ReAct: Synergizing Reasoning and Acting in Language Models

一次資料 — この記事の根拠

論文の発表 2022-10-06この解説の公開 2026-08-273年11か月後

ReAct: Synergizing Reasoning and Acting in Language ModelsShunyu Yao, Jeffrey Zhao, Dian Yu ほか · 2022-10-06 · v3arXiv:2210.03629論文ページ·PDF
原文の要旨(Abstract)を読む

While large language models (LLMs) have demonstrated impressive capabilities across tasks in language understanding and interactive decision making, their abilities for reasoning (e.g. chain-of-thought prompting) and acting (e.g. action plan generation) have primarily been studied as separate topics. In this paper, we explore the use of LLMs to generate both reasoning traces and task-specific actions in an interleaved manner, allowing for greater synergy between the two: reasoning traces help the model induce, track, and update action plans as well as handle exceptions, while actions allow it to interface with external sources, such as knowledge bases or environments, to gather additional information. We apply our approach, named ReAct, to a diverse set of language and decision making tasks and demonstrate its effectiveness over state-of-the-art baselines, as well as improved human interpretability and trustworthiness over methods without reasoning or acting components. Concretely, on question answering (HotpotQA) and fact verification (Fever), ReAct overcomes issues of hallucination and error propagation prevalent in chain-of-thought reasoning by interacting with a simple Wikipedia API, and generates human-like task-solving trajectories that are more interpretable than baselines without reasoning traces. On two interactive decision making benchmarks (ALFWorld and WebShop), ReAct outperforms imitation and reinforcement learning methods by an absolute success rate of 34% and 10% respectively, while being prompted with only one or two in-context examples. Project site with code: https://react-lm.github.io


電話越しの助手

とても物知りだが、目の前にいない助手に電話で仕事を頼む場面を想像してください。助手には手も足もなく、あなたの声しか届きません。だから助手は「そのフォルダに何が入っているか読み上げてください」と頼み、あなたが読み上げ、それを聞いた助手が次の指示を出します。この往復を何度か繰り返して、ようやく仕事が片づく。

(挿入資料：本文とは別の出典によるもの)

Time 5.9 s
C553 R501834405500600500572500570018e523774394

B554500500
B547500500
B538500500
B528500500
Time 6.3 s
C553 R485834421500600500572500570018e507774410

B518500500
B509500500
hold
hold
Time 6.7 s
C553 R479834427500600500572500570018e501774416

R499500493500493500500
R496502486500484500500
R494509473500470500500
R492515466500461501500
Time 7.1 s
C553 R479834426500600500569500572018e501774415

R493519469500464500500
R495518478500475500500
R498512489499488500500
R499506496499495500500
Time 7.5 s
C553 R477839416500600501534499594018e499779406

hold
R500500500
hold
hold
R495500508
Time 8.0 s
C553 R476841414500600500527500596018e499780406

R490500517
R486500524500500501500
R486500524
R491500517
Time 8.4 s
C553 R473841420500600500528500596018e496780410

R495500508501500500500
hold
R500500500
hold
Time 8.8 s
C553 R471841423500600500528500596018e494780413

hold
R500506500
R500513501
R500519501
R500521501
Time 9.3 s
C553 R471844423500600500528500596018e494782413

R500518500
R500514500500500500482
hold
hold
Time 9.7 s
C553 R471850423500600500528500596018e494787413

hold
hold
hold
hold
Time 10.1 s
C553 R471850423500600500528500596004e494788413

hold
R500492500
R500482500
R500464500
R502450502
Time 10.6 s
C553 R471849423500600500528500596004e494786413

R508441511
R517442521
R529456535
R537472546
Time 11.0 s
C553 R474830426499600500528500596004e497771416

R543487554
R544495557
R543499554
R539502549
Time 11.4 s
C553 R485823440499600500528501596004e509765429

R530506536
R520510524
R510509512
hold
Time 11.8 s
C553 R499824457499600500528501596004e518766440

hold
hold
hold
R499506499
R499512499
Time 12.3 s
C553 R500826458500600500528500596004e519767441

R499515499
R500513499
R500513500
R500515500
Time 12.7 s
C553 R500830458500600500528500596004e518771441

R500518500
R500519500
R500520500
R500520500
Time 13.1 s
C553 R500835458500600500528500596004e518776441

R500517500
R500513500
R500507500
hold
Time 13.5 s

いま「AIエージェント」と呼ばれているものの正体は、これです。言語モデルは文字列を受け取って文字列を返す関数でしかなく、ファイルを開くこともメールを送ることもできません。手を動かすのは常に外側のプログラムです。エージェントフレームワークの中心的な価値は、この電話の往復を自動化する十数行のループにすぎません。

この記事ではそのループをフレームワークなしで組みます。ゴールは動くコードを手に入れることではなく、どの行を消すと何が壊れるかを説明できるようになることです。

正体は while 文

先に結論を出します。エージェントの中核はこれだけです。

messages = [{"role": "user", "content": task}]
while True:
    reply = model(messages, tools=TOOLS)     # 1. 考えさせる
    messages.append(assistant_turn(reply))   # 2. 発言を履歴に積む
    calls = tool_calls_in(reply)
    if not calls:                            # 3. 道具を使わなかった = 終わり
        return text_of(reply)
    results = [run(c) for c in calls]        # 4. こちらが手を動かす
    messages.append(user_turn(results))      # 5. 結果を履歴に積む

「エージェント」という言葉の魔法は、ここで一度解けておいたほうがいい。モデルは意志を持って動き続けているのではありません。毎回まっさらな状態で会話履歴を頭から読み直し、次の1手だけを出力して終わっています。 連続性を持つのは messages 配列のほうで、モデル側に前回の記憶は残りません。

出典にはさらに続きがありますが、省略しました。